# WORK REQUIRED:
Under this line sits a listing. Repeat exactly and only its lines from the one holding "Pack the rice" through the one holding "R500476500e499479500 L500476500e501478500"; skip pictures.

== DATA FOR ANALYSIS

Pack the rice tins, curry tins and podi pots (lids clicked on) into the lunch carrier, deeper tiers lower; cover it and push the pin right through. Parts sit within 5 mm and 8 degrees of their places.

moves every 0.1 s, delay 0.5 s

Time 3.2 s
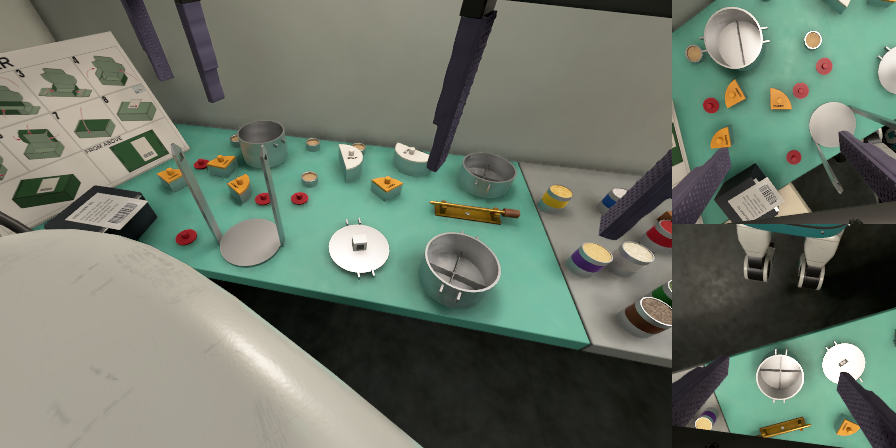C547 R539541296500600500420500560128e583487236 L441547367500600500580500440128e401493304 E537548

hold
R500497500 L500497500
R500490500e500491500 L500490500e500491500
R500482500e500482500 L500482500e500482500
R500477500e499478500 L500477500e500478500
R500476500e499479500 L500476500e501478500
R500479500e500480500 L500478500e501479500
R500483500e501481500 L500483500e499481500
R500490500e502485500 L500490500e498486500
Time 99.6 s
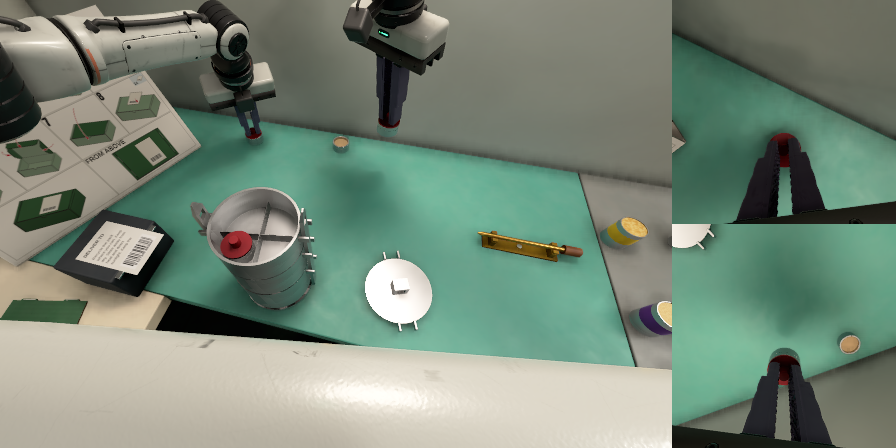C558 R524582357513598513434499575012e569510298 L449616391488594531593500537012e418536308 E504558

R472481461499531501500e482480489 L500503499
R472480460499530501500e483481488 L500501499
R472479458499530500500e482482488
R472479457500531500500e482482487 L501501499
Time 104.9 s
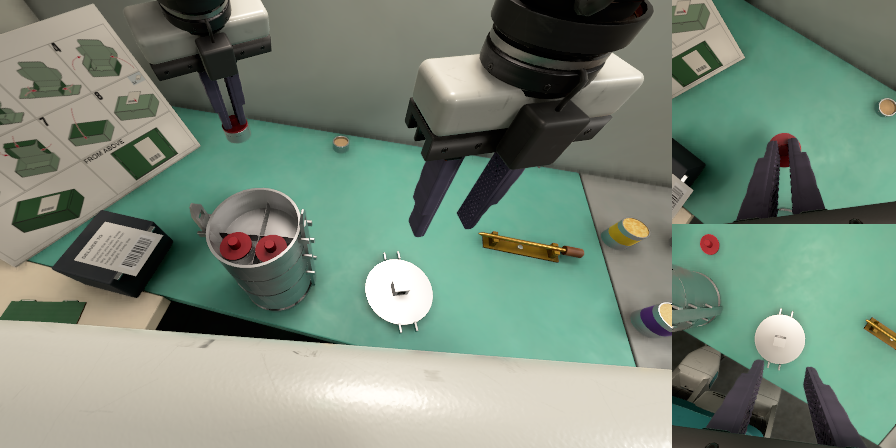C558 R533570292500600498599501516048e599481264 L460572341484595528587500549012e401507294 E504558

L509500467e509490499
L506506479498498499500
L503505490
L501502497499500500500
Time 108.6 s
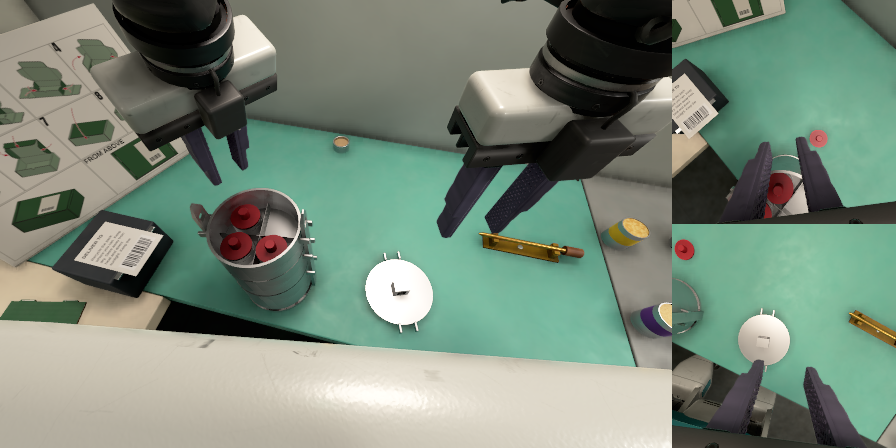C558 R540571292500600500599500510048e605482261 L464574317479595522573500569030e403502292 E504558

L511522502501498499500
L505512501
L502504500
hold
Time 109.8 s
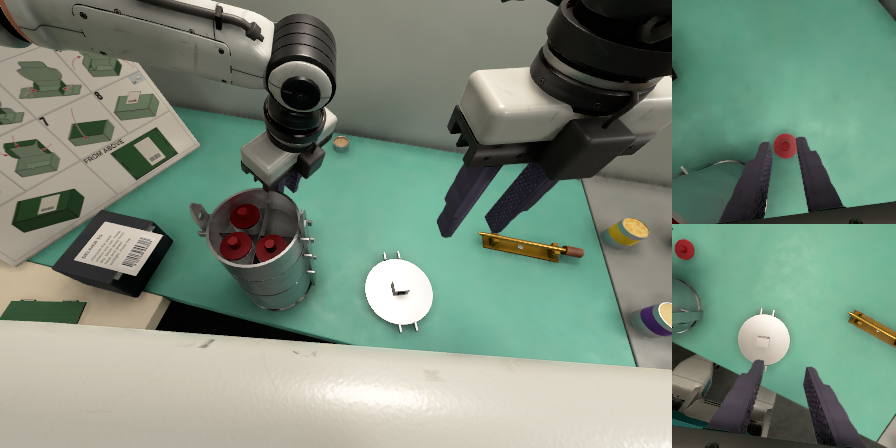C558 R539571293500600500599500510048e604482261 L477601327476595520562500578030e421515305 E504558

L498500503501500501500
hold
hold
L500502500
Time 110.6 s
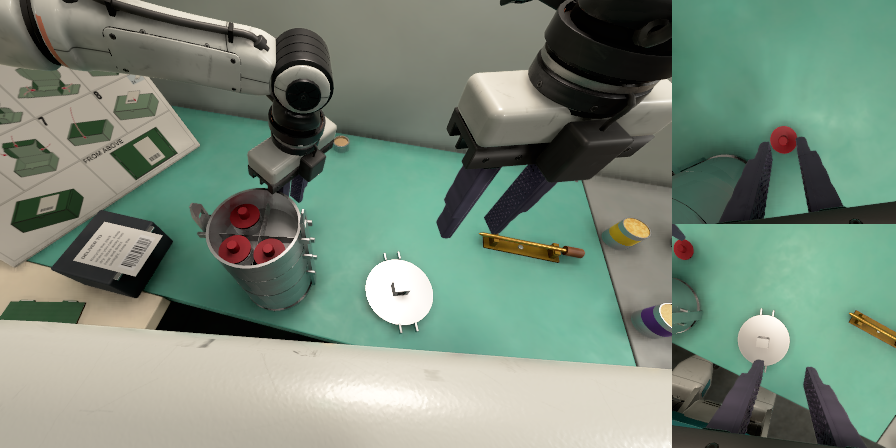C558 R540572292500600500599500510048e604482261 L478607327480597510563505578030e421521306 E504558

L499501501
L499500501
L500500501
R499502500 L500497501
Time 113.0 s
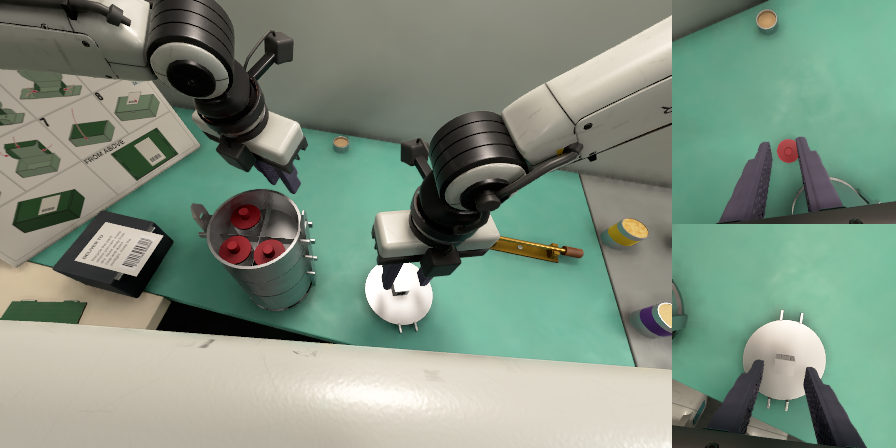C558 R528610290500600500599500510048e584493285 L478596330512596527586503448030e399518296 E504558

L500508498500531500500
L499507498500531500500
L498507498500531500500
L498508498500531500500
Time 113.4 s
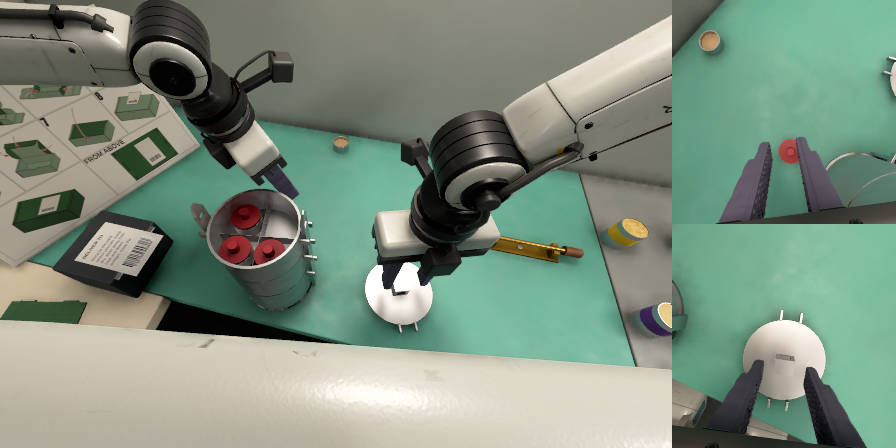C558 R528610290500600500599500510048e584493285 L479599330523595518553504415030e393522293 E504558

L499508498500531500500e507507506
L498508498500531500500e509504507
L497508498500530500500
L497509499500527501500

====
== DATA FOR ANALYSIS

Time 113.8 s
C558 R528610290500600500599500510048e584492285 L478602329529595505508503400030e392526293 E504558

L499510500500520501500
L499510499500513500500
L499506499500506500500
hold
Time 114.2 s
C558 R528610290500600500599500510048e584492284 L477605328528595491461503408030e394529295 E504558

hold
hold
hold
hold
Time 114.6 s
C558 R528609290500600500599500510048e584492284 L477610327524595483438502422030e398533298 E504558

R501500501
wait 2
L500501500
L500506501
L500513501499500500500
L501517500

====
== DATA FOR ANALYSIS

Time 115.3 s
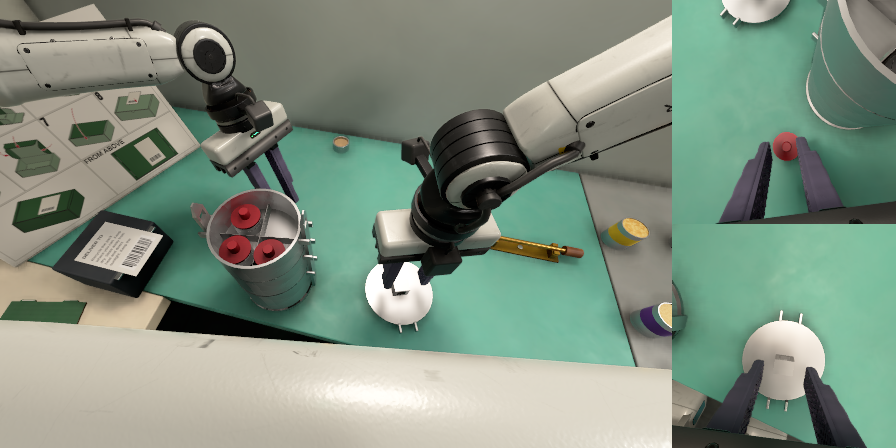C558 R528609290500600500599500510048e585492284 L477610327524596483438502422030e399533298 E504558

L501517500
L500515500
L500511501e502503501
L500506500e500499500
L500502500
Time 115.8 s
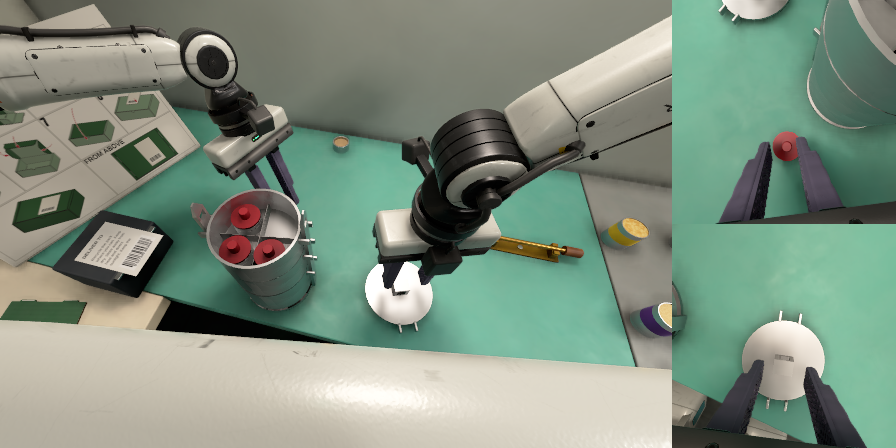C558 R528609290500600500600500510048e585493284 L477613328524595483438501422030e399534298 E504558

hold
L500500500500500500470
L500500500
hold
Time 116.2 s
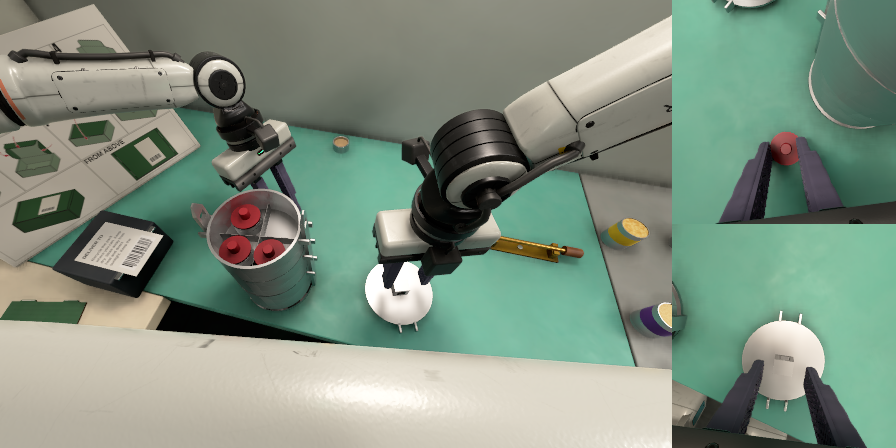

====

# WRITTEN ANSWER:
Pack the rice tins, curry tins and podi pots (lids clicked on) into the lunch carrier, deeper tiers lower; cover it and push the pin right through. Parts sit within 5 mm and 8 degrees of their places.

moves every 0.1 s, delay 0.5 s

Time 3.2 s
C547 R539541296500600500420500560128e583487236 L441547367500600500580500440128e401493304 E537548

hold
R500497500 L500497500
R500490500e500491500 L500490500e500491500
R500482500e500482500 L500482500e500482500
R500477500e499478500 L500477500e500478500
R500476500e499479500 L500476500e501478500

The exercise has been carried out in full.